Besides, no 3/6/9/15 or whatever reboots required, except for a select few packages - certainly NOT for userland stuff, and never for browser, productivity suites, calculator, clock.exe
Actually, it's never more than one reboot IME (several distros over the years), and no 40+minute shutdown followed by a 40+minute start to do them.
WTF is up with 7 atm? We've had a number of customers complaining about massively long shut down and restart times while updates are done, day after day after day (have seen one 7 machine that has done over 100 updates (many "important") in the 24hrs it's been here - and the customer has automatic updates fully on!). While I'm in mini-rant mode.. Why the hell do updates stop to wait for further confirmation that you want to continue, like stopping part way with a "Do you really want to update this program" when I already selected the update?
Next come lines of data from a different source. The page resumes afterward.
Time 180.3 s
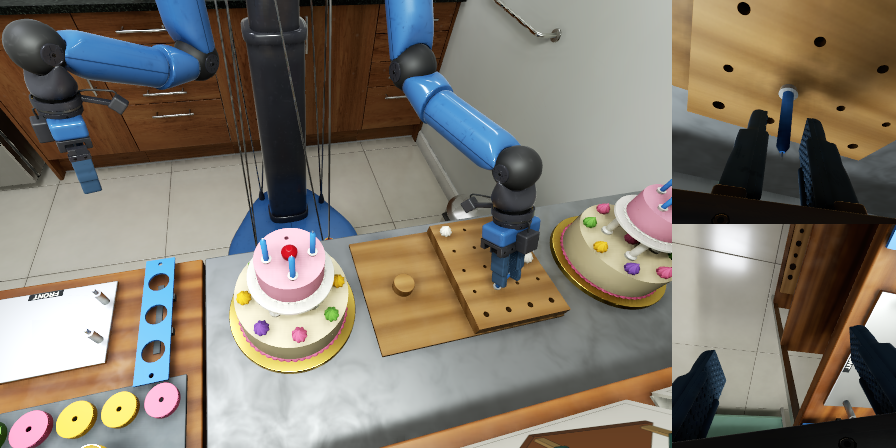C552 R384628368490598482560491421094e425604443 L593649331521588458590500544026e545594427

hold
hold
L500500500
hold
Bout time MS learned something about usability of computers. Still, their updates are helping win people over the the Blessed Light Side :)
Love the Linux world. Updates all done in the background. At most one reboot, only if critical core stuff udpated. No slow shutdown or startup.
>>Just installed yesterday security fixes for file, libgcrypt11 and nss in Debian... the problem is not in Windows only, it looks...
Equating every vulnerability with every other vulnerability is a fair play, I am sure.
As well as comparing the complete plethora of all possible software of various sources, an 50+ gig behemoth Debian pan-distribution with a very thin number of isolated software pieces MS barely manages ...
However, we can take that, perhaps though it's just the time to get a Debian Tax instituted instead of the good ol' MS Tax you have to still pay nowadays?
This post has been deleted by its author
"After all of theses years of Windows OS releases, almost every patch Tuesday for the last 10+(?) years, how can (new) remote code execution / privilege elevation exploits still be happening?"
Presumably in the same way that critical remotely exploitable vulnerabilities existed in BASH for the last 18 years...
Microsoft invented the culture of buggy software. "Oh we'll fix that next patch time".
Windows users get excited when they hear the announcement of their new Windows OS "service pack".
I am suprised that Microsoft have not been sued out of existence as they knowingly sell faulty software.
Perhaps they should of really got rid of the NT kernel/FS after XP but they probably didn't bother because it was too expensive(sic) to develop.
This is going to make using windows phone fun! I've just blown by data allowance on yet another total re-write of my phone's OS from MS.
Windows sucks at patch day proves it again and again and again and again and again and again etc...
Then the problem is your lack of connectivity and your data plan limit - not the patch size.
Actually No!
I point you at Microsoft's own minimum system requirements for Windows 8 say <http://windows.microsoft.com/en-GB/windows-8/system-requirements> which only notes "Internet access (ISP fees might apply)" as an "Additional requirements to use certain features", but fails to give any sizing information for WUP. This can only be a major oversight by MS given that back in the late 90's there was a design edict to the effect that MS's websites must be usable over a 28.8 kbps dial-up, because of the wide variation in connection speeds its customers were achieving.
Only when MS specify a minimum Internet service level can it be claimed that the problem is the end user's.